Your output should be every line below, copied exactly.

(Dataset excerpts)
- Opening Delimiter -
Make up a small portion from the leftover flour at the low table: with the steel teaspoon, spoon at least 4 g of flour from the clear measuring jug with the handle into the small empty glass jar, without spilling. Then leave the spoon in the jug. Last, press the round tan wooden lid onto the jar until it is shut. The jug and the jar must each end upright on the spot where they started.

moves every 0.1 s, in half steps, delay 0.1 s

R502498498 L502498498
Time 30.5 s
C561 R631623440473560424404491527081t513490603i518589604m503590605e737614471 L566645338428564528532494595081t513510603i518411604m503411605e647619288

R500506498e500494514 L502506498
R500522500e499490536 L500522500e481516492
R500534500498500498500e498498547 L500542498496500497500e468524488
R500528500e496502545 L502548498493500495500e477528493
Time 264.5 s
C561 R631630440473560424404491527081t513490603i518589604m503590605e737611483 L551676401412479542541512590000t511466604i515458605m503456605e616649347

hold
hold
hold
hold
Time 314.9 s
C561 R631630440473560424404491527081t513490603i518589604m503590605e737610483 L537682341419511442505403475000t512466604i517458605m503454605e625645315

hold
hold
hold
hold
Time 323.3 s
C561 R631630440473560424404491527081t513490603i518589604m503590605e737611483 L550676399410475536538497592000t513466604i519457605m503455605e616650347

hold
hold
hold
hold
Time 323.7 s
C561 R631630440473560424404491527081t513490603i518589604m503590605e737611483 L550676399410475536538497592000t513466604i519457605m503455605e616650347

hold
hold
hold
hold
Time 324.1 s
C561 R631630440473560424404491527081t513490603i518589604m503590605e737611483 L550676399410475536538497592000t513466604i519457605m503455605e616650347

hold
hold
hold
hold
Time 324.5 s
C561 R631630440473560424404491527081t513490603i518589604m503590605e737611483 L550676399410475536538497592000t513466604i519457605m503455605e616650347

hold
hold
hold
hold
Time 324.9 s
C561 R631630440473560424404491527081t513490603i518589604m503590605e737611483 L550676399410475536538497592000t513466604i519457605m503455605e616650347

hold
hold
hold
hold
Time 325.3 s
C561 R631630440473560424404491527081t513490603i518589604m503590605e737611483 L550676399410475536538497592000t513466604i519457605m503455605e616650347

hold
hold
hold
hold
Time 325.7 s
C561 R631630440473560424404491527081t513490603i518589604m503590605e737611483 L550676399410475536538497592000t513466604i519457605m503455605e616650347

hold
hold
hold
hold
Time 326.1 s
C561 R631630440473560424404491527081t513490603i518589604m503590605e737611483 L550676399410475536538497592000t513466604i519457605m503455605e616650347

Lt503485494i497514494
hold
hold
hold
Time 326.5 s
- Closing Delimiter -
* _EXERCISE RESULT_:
Make up a small portion from the leftover flour at the low table: with the steel teaspoon, spoon at least 4 g of flour from the clear measuring jug with the handle into the small empty glass jar, without spilling. Then leave the spoon in the jug. Last, press the round tan wooden lid onto the jar until it is shut. The jug and the jar must each end upright on the spot where they started.

moves every 0.1 s, in half steps, delay 0.1 s

R502498498 L502498498
Time 30.5 s
C561 R631623440473560424404491527081t513490603i518589604m503590605e737614471 L566645338428564528532494595081t513510603i518411604m503411605e647619288

R500506498e500494514 L502506498
R500522500e499490536 L500522500e481516492
R500534500498500498500e498498547 L500542498496500497500e468524488
R500528500e496502545 L502548498493500495500e477528493
Time 264.5 s
C561 R631630440473560424404491527081t513490603i518589604m503590605e737611483 L551676401412479542541512590000t511466604i515458605m503456605e616649347

hold
hold
hold
hold
Time 314.9 s
C561 R631630440473560424404491527081t513490603i518589604m503590605e737610483 L537682341419511442505403475000t512466604i517458605m503454605e625645315

hold
hold
hold
hold
Time 323.3 s
C561 R631630440473560424404491527081t513490603i518589604m503590605e737611483 L550676399410475536538497592000t513466604i519457605m503455605e616650347

hold
hold
hold
hold
Time 323.7 s
C561 R631630440473560424404491527081t513490603i518589604m503590605e737611483 L550676399410475536538497592000t513466604i519457605m503455605e616650347

hold
hold
hold
hold
Time 324.1 s
C561 R631630440473560424404491527081t513490603i518589604m503590605e737611483 L550676399410475536538497592000t513466604i519457605m503455605e616650347

hold
hold
hold
hold
Time 324.5 s
C561 R631630440473560424404491527081t513490603i518589604m503590605e737611483 L550676399410475536538497592000t513466604i519457605m503455605e616650347

hold
hold
hold
hold
Time 324.9 s
C561 R631630440473560424404491527081t513490603i518589604m503590605e737611483 L550676399410475536538497592000t513466604i519457605m503455605e616650347

hold
hold
hold
hold
Time 325.3 s
C561 R631630440473560424404491527081t513490603i518589604m503590605e737611483 L550676399410475536538497592000t513466604i519457605m503455605e616650347

hold
hold
hold
hold
Time 325.7 s
C561 R631630440473560424404491527081t513490603i518589604m503590605e737611483 L550676399410475536538497592000t513466604i519457605m503455605e616650347

hold
hold
hold
hold
Time 326.1 s
C561 R631630440473560424404491527081t513490603i518589604m503590605e737611483 L550676399410475536538497592000t513466604i519457605m503455605e616650347

Lt503485494i497514494
hold
hold
hold
Time 326.5 s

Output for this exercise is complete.